Radio-Frequency Interference

The bands within the tuning range of the EVLA which are allocated exclusively to radio astronomy are 1400-1427 MHz, 1660-1670 MHz, 2690-2700 MHz, 4990-5000 MHz, 10.68-10.7 GHz, 15.35-15.4 GHz, 22.21-22.5 GHz, 23.6-24.0 GHz, 31.3-31.8 GHz, and 42.5-43.5 GHz. No external interference should occur within these bands. RFI is primarily a problem within the low frequency bands, and is most serious to the D configuration, as the fringe rates in other configurations are often sufficient to reduce interference to tolerable levels.

Radio frequency interference (RFI) at the EVLA will be an increasing problem to astronomical observations. Table 10 lists some of the sources of external RFI at the VLA site that might be observed within the EVLA tuning range. Figure 3 shows a raw power spectrum at L-band. Figure 4 shows a similar plot for the new S-band system. Table 10 gives a summary of the origins (where known) of the prominent features shown in the two figures.

 

 

Plots and tables of known RFI are available online, at http://science.nrao.edu/facilities/evla/observing/RFI/; plots of all RFI observations from 1993 onwards are available online, at http://www.vla.nrao.edu/cgi-bin/rfi.cgi. For general information about the RFI environment, contact the head of the IPG (Interference Protection Group) by sending e-mail to nrao-rfi@nrao.edu.

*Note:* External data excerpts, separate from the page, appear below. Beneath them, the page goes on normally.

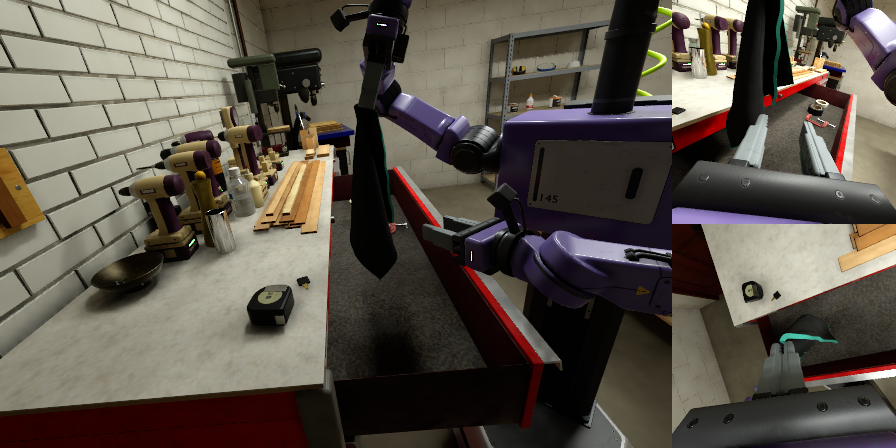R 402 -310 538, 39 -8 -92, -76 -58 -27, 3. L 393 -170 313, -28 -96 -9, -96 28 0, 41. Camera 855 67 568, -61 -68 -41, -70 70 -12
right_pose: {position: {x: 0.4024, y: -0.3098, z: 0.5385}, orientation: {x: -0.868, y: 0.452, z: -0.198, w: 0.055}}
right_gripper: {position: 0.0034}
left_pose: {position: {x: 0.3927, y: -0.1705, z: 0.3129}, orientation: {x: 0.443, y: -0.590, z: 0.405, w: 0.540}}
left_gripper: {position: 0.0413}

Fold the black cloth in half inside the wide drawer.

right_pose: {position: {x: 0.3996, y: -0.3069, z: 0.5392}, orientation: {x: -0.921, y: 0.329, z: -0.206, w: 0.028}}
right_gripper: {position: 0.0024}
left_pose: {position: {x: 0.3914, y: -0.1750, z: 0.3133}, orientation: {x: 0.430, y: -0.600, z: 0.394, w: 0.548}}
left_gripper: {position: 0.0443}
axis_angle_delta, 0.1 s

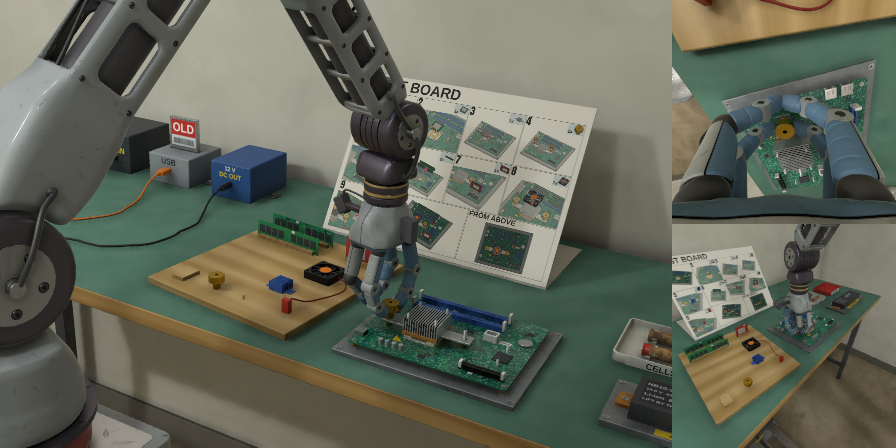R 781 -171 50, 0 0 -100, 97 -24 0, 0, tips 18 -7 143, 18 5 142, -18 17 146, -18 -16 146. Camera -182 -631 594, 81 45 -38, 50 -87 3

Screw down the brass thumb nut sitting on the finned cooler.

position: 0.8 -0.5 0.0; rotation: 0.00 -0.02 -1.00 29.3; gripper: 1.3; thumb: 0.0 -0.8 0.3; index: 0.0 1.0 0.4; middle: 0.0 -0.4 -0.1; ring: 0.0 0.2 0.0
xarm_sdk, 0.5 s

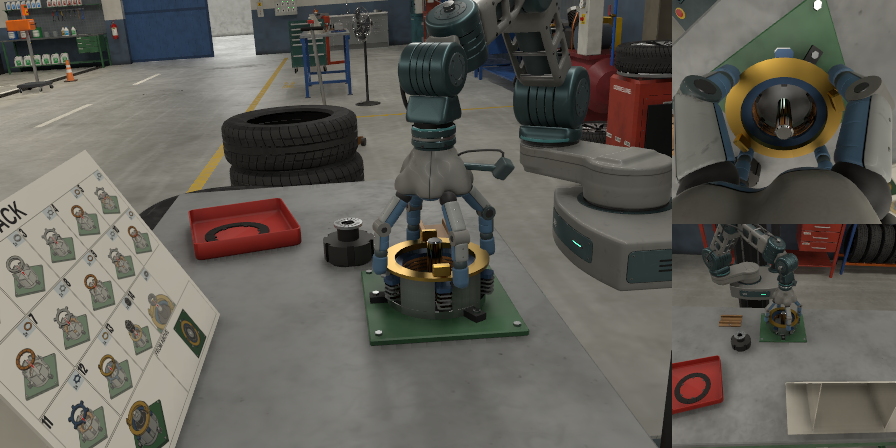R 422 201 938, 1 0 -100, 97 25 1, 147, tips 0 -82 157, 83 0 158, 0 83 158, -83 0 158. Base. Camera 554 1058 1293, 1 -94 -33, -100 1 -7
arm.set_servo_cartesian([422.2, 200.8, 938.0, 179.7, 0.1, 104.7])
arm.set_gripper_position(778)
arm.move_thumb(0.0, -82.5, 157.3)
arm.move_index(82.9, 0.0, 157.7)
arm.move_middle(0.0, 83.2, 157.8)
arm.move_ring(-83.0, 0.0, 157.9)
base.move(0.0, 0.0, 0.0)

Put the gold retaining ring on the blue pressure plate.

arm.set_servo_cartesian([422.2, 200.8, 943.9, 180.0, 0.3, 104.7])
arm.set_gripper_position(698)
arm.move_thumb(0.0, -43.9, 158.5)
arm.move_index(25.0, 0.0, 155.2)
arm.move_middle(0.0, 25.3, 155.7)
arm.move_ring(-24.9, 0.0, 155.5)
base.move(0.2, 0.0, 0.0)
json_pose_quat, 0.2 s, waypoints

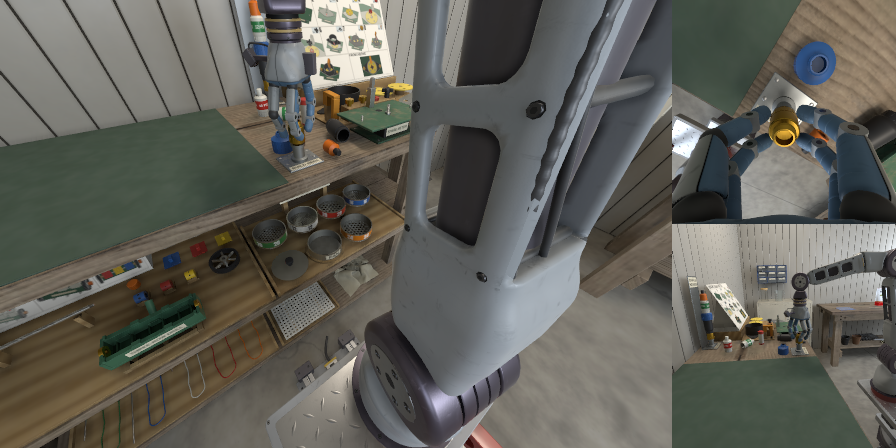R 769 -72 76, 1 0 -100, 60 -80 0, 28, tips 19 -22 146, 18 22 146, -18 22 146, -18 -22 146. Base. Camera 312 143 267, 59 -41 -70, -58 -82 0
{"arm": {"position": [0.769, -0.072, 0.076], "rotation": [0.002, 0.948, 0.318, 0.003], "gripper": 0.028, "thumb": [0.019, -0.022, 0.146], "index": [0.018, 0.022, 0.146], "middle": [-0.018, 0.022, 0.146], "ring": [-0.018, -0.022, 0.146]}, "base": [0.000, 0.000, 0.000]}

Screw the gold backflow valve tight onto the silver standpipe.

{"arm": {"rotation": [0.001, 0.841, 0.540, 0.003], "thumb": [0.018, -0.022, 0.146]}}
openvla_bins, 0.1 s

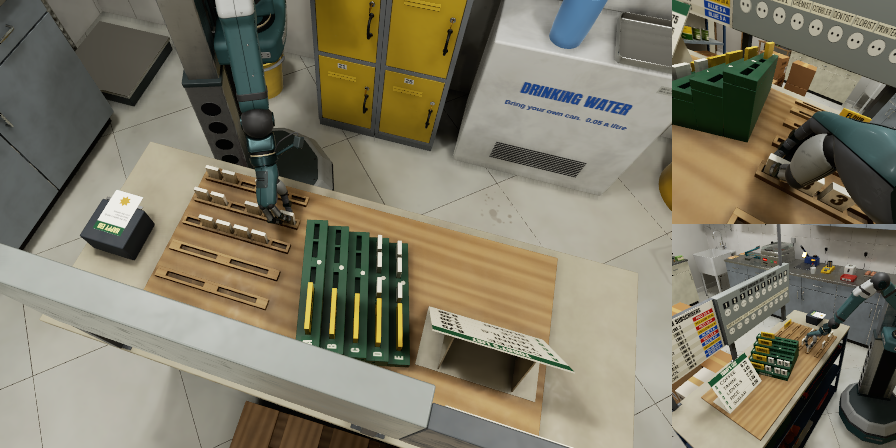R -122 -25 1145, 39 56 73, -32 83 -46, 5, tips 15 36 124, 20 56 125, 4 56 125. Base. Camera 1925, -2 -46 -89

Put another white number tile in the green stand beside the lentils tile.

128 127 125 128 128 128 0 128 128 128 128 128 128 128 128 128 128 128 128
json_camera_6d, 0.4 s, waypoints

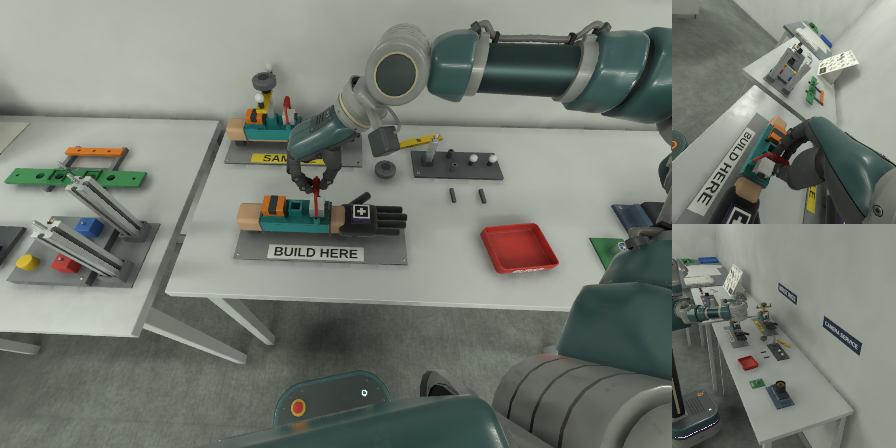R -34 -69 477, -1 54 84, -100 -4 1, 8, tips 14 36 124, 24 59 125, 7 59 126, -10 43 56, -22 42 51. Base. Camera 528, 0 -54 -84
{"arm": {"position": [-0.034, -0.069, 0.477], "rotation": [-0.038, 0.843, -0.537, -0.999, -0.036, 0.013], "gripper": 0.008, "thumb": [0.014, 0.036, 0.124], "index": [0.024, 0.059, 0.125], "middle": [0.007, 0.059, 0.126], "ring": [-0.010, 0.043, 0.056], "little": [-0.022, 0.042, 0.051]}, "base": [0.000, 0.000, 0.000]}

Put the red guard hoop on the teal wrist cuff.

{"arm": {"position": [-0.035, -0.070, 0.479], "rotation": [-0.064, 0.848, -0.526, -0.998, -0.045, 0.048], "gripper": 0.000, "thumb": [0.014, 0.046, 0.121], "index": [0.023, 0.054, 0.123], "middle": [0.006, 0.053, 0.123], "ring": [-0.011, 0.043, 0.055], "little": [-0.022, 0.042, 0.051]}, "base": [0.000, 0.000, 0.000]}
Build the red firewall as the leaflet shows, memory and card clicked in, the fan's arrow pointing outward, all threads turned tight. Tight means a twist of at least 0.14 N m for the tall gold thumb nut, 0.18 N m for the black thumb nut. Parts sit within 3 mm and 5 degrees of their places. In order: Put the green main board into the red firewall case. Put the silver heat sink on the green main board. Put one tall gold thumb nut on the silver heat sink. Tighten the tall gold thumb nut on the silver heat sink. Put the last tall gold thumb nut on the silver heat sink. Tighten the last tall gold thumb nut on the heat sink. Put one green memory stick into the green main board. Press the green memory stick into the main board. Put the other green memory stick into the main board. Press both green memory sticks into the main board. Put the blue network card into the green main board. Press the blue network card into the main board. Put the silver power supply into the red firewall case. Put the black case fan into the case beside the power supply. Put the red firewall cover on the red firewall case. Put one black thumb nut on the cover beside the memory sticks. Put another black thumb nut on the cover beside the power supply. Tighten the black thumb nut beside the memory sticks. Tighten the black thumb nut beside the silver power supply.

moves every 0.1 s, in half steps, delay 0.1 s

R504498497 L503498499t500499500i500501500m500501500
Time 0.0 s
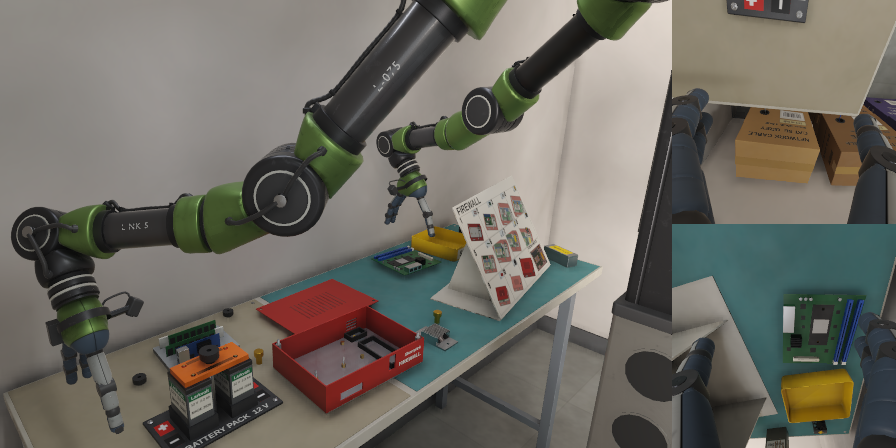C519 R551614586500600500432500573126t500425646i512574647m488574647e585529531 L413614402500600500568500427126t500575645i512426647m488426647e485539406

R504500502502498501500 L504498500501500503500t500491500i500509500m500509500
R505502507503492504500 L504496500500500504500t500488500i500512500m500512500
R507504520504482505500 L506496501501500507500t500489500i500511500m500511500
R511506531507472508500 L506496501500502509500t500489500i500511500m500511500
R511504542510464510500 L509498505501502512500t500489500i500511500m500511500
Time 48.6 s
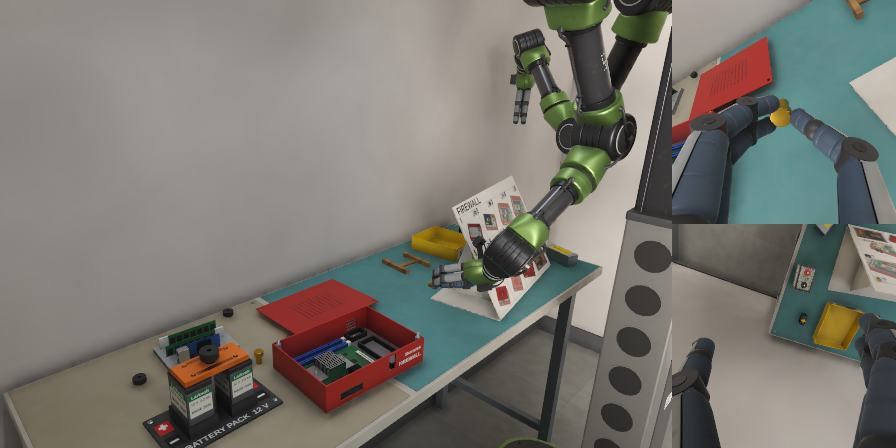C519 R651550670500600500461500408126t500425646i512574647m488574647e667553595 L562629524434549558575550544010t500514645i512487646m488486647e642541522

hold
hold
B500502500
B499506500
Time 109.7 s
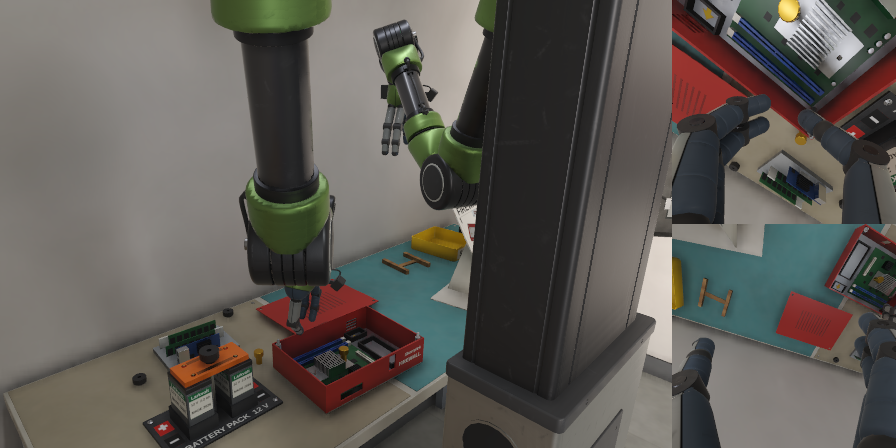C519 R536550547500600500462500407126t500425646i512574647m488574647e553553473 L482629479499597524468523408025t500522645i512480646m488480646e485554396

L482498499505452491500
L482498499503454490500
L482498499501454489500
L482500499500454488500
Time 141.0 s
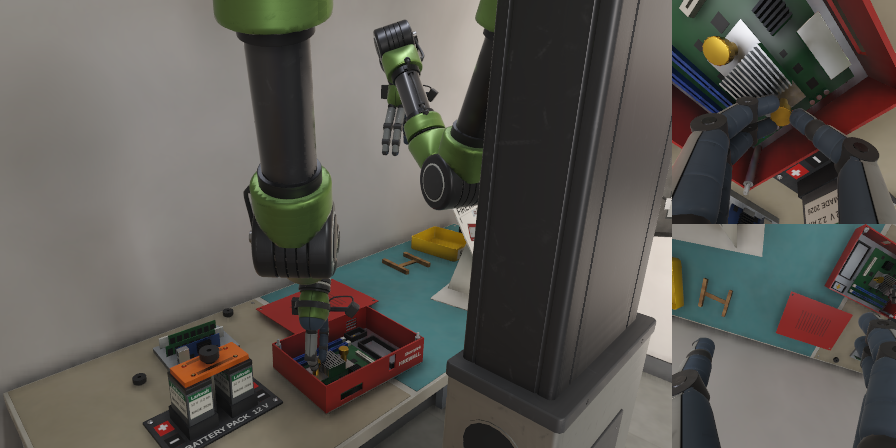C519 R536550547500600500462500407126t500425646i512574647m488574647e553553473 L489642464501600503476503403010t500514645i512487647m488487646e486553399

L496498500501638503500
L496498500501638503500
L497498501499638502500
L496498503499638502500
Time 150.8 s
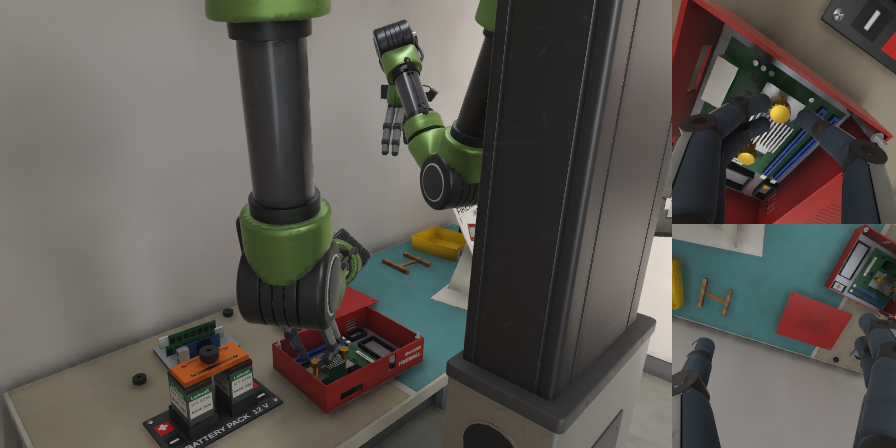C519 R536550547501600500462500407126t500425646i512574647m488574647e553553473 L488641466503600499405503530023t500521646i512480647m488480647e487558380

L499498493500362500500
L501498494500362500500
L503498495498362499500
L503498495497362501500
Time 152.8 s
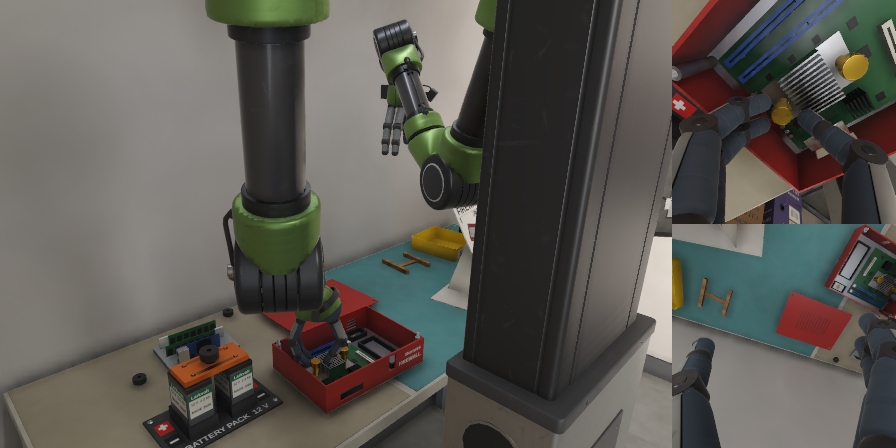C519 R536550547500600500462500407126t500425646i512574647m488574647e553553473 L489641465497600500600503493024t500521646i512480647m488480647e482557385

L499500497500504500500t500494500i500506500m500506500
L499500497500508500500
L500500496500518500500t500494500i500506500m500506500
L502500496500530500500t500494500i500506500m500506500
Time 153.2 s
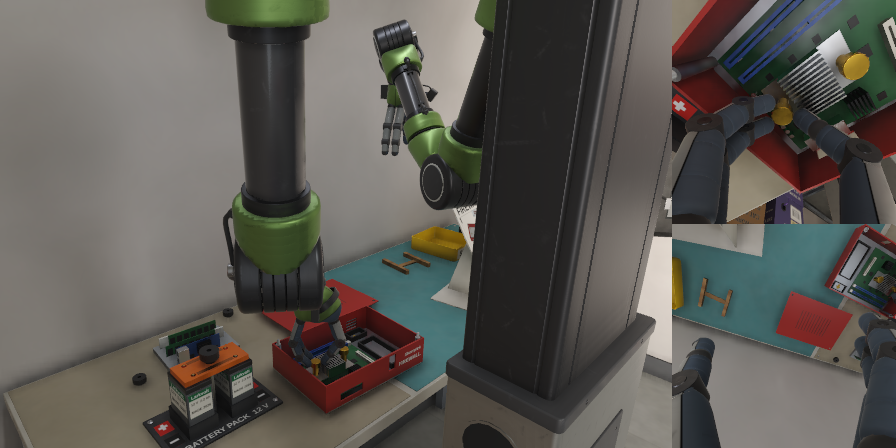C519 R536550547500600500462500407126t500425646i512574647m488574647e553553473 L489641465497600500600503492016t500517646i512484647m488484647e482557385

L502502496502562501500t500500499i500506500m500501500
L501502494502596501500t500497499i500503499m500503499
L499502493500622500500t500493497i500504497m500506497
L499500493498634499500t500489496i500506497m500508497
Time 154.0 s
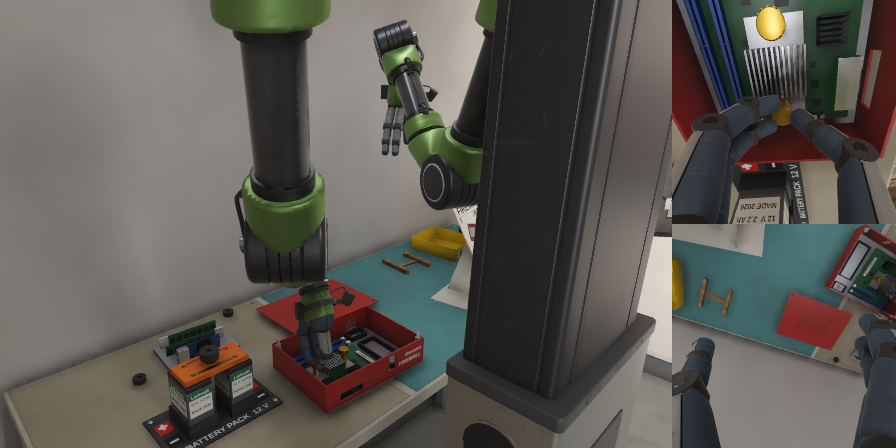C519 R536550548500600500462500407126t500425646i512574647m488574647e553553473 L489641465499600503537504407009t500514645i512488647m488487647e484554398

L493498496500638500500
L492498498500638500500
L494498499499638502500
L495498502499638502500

The impact of RFI on astronomical observing depends on the configuration and wave- length. It is worst for the D configuration, but RFI effects, as seen in an image, will be appreciably attenuated in the extended configurations and at higher frequencies due to fringe phase winding.

The EVLA electronics (including the WIDAR correlator) have been designed to minimize gain compression due to very strong RFI signals, so that in general it will be possible to observe in spectral regions containing RFI, provided the spectra are well sampled to minimize Gibbs ringing, and spectral smoothing (such as Hanning) is applied. We fully expect useful astronomical data to be extracted even if extremely strong interfering signals are located a few MHz away.

Extracting astonomy data from frequency channels in which the RFI is present is much more difficult. Testing of algorithms which can distinguish, and subtract RFI signals from interferometer data is ongoing.